Foto: Patrick Luethy
Benedikt Theiler

Das Lobbying in Bundesbern nimmt manchmal seltsame Formen an. Zum Beispiel, wenn Bundesparlamentarier ein fünf Kilogramm schweres, 800 Seiten dickes Buch ungefragt nach Hause geschickt bekommen. Wie die «Aargauer Zeitung» berichtet, ist kürzlich ein solches bei mehreren Politikern eingetroffen. Es stammt vom türkischen Kreationisten Adnan Oktar.

Muslime sammeln gegen Sexualkunde-Unterricht

Schon im letzten Jahr hatten Türken in der Wandelhalle für ihre Anliegen lobbyiert. Wie der SonntagsBlick im März dieses Jahres berichtete, handelte es sich damals um Vertreter der Union Europäisch-Türkischer Demokraten (UETD). Dieselbe Organisation macht heute in Europa aggressiv Werbung für den türkischen Präsidenten Recep Tayyip Erdogan und die Verfassungsänderung in der Türkei. Wer damals den türkischen Lobbyisten den Zugang zum Parlament verschaffte, blieb unklar.

In Kontakt mit der UETD kam auch Nationalrat Sebastian Frehner. Die UETD half dem Basler SVP-Politiker bei der Sammlung von Unterschriften für seine Volksinitiative gegen zu frühe Sexualkunde an Schulen. 

Evolutionstheorie ist die Wurzel allen Übels

In ähnliche Richtung geht nun das umstrittene Buch «Atlas der Schöpfung» von Oktar. Der Kreationist und Gegner des Darwinismus sieht in der Evolutionstheorie die Wurzel allen Übels, die unter anderem zu Hitlers Faschismus und Stalins Kommunismus geführt habe.

Im Gegensatz zur wissenschaftlich abgestützten Theorie von Charles Darwin, dass sich das Leben auf der Erde über Jahrmillionen entwickelt hat, glauben Kreationisten an die Schaffung des Universums, des Lebens und der Menschen durch die Hand eines Schöpfergottes. Gleiches gilt für muslimische Kreationisten, die wegen des Widerspruchs zum Koran die Evolutionslehre ablehnen.

Tausende Exemplare versendet

Bereits mehrere Tausend Exemplare seines Werks hatte Oktan an Politiker und Wissenschaftler in ganz Europa versendet. Wer diese kostspielige Verteil-Aktion des Autors finanziert, ist laut «Aargauer Zeitung» nicht bekannt.

Klar ist, Oktan ist eine schillernde Figur. Mittels Bücher, sozialer Medien und dem Fernsehen vermittelt er seine Botschaften weit über die Grenzen der Türkei hinaus.

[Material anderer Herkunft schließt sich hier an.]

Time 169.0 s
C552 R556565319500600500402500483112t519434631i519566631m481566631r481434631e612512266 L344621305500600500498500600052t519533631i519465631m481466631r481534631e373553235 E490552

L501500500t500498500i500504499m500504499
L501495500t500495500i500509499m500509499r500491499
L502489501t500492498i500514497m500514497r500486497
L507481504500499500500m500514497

Nach einer Verteil-Aktion in Deutschland stand der Autor gar unter Beobachtung des deutschen Verfassungsschutzes.

Direkt im Abfall gelandet

Dass in Bundesbern lobbyiert wird, sind sich die Schweizer Parlamentarier gewohnt. Darum reagieren sie gelassen auf die Verteil-Aktion. Doch erstaunt über das umfangreiche Buch sind sie allemal, wie der Aargauer BDP-Nationalrat Bernhard Guhl der «Aargauer Zeitung» bestätigt. Dem Absender müsse viel Geld zur Verfügung stehen, meint er. Trotzdem sei das Buch bei ihm zu Hause direkt im Abfall gelandet.